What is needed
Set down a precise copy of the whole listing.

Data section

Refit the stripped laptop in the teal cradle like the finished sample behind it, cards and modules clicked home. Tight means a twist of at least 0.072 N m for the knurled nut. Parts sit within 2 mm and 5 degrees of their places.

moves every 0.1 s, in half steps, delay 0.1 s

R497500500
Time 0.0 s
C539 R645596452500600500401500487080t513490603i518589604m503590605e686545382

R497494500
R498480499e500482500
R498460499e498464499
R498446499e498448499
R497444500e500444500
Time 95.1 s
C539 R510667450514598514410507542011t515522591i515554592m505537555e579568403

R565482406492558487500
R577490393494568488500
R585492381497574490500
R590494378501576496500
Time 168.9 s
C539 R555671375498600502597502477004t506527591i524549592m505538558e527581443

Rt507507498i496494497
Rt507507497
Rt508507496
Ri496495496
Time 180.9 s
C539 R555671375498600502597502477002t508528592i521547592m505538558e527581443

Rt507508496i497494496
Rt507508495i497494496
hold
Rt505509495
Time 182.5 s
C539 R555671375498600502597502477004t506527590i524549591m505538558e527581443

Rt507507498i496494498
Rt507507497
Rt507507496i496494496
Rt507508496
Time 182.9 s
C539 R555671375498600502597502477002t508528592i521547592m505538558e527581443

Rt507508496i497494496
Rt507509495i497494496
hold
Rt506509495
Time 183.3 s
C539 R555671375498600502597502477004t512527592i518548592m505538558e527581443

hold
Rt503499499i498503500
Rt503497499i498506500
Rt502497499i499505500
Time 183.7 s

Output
Refit the stripped laptop in the teal cradle like the finished sample behind it, cards and modules clicked home. Tight means a twist of at least 0.072 N m for the knurled nut. Parts sit within 2 mm and 5 degrees of their places.

moves every 0.1 s, in half steps, delay 0.1 s

R497500500
Time 0.0 s
C539 R645596452500600500401500487080t513490603i518589604m503590605e686545382

R497494500
R498480499e500482500
R498460499e498464499
R498446499e498448499
R497444500e500444500
Time 95.1 s
C539 R510667450514598514410507542011t515522591i515554592m505537555e579568403

R565482406492558487500
R577490393494568488500
R585492381497574490500
R590494378501576496500
Time 168.9 s
C539 R555671375498600502597502477004t506527591i524549592m505538558e527581443

Rt507507498i496494497
Rt507507497
Rt508507496
Ri496495496
Time 180.9 s
C539 R555671375498600502597502477002t508528592i521547592m505538558e527581443

Rt507508496i497494496
Rt507508495i497494496
hold
Rt505509495
Time 182.5 s
C539 R555671375498600502597502477004t506527590i524549591m505538558e527581443

Rt507507498i496494498
Rt507507497
Rt507507496i496494496
Rt507508496
Time 182.9 s
C539 R555671375498600502597502477002t508528592i521547592m505538558e527581443

Rt507508496i497494496
Rt507509495i497494496
hold
Rt506509495
Time 183.3 s
C539 R555671375498600502597502477004t512527592i518548592m505538558e527581443

hold
Rt503499499i498503500
Rt503497499i498506500
Rt502497499i499505500
Time 183.7 s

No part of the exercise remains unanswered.